Другой врач, стоявший тут же, заметил:
— В Тель — Авиве такие же врачи. Они же наши. И бегут туда не самые лучшие.
Это замечание Сапфиру не понравилось. Он хотел лечиться в Тель — Авиве не потому, что там врачи лучше, а единственно лишь по той причине, что там нет врачей, как вот этот… который говорит: бегут туда не самые лучшие.
Пусть Шахт позаботится, чтобы таких врачей тут не было.
Русских людей Сапфир боялся.
Итак, на Литейном затишье. Нина и Сергей сидят в одной комнате, и перед каждым из них гора бумаг. Нина заметила, как Сергей аккуратно выдирает из подшивки два листа и прячет их в карман — действо, ее поразившее.
— Что это вы делаете?
— Я?
— Да, вы! Это же невероятно — вырывать из подшивки листы. Я бы в своей бухгалтерии…

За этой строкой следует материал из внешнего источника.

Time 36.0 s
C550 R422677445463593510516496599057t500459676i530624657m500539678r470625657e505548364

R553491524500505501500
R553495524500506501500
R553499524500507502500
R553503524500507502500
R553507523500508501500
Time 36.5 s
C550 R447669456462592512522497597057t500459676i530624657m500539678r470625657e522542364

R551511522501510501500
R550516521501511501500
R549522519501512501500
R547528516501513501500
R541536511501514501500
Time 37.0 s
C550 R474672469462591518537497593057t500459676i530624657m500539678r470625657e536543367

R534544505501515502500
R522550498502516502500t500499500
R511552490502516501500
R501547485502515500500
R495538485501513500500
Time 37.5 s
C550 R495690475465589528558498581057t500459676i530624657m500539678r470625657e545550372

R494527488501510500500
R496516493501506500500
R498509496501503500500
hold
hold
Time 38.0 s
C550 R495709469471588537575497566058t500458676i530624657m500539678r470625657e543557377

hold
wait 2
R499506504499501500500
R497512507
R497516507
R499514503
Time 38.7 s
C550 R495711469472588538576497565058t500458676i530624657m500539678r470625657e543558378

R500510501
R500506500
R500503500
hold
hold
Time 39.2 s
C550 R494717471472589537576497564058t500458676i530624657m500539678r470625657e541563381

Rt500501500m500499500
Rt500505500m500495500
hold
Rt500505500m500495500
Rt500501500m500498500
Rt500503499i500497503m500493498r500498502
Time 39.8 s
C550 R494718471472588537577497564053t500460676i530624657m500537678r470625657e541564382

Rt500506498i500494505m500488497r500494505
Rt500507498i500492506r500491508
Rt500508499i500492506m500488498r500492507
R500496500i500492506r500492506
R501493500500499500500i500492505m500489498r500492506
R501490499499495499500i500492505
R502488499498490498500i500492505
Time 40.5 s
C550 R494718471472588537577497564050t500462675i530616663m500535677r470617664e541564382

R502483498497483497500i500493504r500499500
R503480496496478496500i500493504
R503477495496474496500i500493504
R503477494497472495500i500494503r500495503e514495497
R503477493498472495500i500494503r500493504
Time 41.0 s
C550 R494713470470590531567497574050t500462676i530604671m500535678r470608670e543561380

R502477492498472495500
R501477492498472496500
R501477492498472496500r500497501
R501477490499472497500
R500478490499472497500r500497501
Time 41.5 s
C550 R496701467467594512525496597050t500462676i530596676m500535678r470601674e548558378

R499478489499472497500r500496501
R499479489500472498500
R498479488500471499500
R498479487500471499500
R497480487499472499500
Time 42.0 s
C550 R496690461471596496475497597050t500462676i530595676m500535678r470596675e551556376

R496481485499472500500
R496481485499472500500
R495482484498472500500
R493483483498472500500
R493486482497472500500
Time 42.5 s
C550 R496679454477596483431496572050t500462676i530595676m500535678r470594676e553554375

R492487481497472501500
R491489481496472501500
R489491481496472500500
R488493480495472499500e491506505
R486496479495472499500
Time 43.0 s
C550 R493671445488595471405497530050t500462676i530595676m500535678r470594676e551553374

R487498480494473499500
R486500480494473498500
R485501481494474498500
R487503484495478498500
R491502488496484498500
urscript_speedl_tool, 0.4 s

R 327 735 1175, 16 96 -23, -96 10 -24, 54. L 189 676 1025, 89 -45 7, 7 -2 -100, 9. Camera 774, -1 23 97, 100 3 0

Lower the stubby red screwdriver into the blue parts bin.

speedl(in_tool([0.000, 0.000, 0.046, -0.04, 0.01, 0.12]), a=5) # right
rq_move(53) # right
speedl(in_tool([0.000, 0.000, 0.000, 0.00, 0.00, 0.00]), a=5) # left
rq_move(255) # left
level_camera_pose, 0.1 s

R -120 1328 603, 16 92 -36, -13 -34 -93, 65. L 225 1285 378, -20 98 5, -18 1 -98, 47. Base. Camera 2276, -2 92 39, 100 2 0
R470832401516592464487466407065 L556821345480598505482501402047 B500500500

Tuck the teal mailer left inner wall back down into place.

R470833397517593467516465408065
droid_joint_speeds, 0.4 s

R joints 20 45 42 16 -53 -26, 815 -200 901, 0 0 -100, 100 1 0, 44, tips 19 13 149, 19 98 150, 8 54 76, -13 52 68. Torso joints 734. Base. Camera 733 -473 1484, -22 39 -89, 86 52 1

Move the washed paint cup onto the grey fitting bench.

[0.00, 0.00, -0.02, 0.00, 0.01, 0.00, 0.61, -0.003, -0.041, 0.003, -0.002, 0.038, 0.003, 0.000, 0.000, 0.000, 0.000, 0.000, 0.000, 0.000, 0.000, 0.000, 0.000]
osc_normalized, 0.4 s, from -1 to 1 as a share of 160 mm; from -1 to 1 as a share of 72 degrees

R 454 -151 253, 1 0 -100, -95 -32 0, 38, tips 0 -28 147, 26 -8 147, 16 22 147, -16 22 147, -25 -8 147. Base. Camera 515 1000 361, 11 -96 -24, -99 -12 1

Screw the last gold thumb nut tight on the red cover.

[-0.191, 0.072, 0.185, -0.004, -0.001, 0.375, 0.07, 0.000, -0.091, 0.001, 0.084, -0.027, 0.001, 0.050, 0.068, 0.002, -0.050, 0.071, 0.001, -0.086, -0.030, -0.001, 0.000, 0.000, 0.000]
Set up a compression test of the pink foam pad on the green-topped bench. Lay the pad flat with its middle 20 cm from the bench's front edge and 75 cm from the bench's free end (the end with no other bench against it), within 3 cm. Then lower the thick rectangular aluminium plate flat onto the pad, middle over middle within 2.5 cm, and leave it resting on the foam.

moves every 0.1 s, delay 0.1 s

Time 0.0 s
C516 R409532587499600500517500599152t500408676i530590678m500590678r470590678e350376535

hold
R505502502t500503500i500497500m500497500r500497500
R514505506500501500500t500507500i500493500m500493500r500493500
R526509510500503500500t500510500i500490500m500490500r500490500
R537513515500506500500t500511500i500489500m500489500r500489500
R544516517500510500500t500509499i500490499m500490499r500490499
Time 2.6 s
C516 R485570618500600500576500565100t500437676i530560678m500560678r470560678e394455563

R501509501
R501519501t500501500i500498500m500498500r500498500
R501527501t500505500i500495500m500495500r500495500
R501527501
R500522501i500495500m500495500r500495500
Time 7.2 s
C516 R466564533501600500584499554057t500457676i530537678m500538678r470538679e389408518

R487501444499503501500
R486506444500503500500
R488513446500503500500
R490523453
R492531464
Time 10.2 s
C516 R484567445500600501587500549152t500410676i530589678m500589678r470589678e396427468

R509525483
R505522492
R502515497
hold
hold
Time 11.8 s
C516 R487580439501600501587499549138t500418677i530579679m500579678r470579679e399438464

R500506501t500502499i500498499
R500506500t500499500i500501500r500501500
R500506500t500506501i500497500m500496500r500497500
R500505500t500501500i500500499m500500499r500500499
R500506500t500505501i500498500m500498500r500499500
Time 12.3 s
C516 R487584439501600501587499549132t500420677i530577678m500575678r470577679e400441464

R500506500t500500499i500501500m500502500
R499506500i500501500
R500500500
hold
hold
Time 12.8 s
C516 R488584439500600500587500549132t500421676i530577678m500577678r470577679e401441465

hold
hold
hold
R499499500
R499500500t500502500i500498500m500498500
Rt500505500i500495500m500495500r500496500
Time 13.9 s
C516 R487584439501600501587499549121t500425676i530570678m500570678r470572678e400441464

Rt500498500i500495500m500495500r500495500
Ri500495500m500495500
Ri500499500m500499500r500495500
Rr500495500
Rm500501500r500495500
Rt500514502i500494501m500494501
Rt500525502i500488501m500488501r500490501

— А в вашей бухгалтерии я бы никаких листов не вырывал. А здесь вот вырвал.
Сергей откинулся на спинку кресла и, покручивая на пальце какой–то ключ и как–то ехидно и загадочно улыбаясь, спросил:
— Что?.. Пойдете докладывать Шахту?
— Может, и доложу.
— Не доложите.
Продолжал разглядывать Нину и загадочно улыбаться.
— Странный вы.
— Я?
— Да, вы.
— Почему?
— Не знаете меня, а делаете такие вещи.
— Знаю, — протянул он, склоняясь над бумагами.
— Опять скажете, что все в моих глазах видите?..
— Да, вижу — не доложите.
— Как это — видите?
— А так… вижу и все.
— Ничего вы в глазах женщины не увидите. Там всегда ночь и тайна копошится. В моих глазах многие пытались прочесть мысли и чувства и разгадать планы, да только никому не удавалось. Я мужчинам не верю, побаиваюсь их и потому никогда не бываю с ними откровенной. Вот видите, какая я ведьма, а вы мне доверяете.
— В любовных делах, да, вы — тайна. И я не пытаюсь ее разгадать. Пока не пытаюсь… Здесь же — вопрос патриотический, дело чести гражданина. Вы русская, и потому я вам верю.
Как–то утром Шахт сказал Сапфиру:
— Прилетела Саша, ваша падчерица.
— Саша? Одна?
— Будто бы одна. Живет у бабушки.
— У бабушки?.. — Сапфир задумался. Потом тихо доба- вил: — Пусть живет. В квартире ей делать нечего. — И затем, минуту спустя: — О том, что я в больнице, знает?
— Я ей сказал.
— А она?
— Ничего…
— И даже не спросила, чем болен?
— Нет, не спросила.
Сапфир поморщился, как от зубной боли; Александра его не любила. Он давал ей деньги, помногу, — бросал, как в колодец, но симпатий с ее стороны не заслужил. И даже более того: ее неприязнь к отчиму становилась заметнее, она его презирала. Может быть, из обыкновенной в таких случаях ревности к матери, но чутким сердцем он все больше улавливал нотки презрения к его национальности. Она все чаще при нем осуждала евреев, а однажды с радостью возвестила: «В городе появился отряд чернорубашечников. Они бреют головы — это неприятно, но зато лозунги у них красивые: «Честь и Родина!» и «Против черноты»«.
Они обедали. Сапфир при этих словах как–то скукожился, ниже склонился над тарелкой, а Ирина Михайловна, ее мать, сказала:
— Чему же ты радуешься? Это же фашисты! Твой дедушка погиб на войне с фашистами.
— Я знаю, но это же хорошо, что наконец–то появились крутые ребята. Нельзя же всем жить на коленях.
Она посмотрела на отчима, — он был черен, как грач, — подумала: «Ему тоже достанется!» И в сердце ее не появилось никакой жалости. Отчима она не любила и никакого сострадания к нему не было.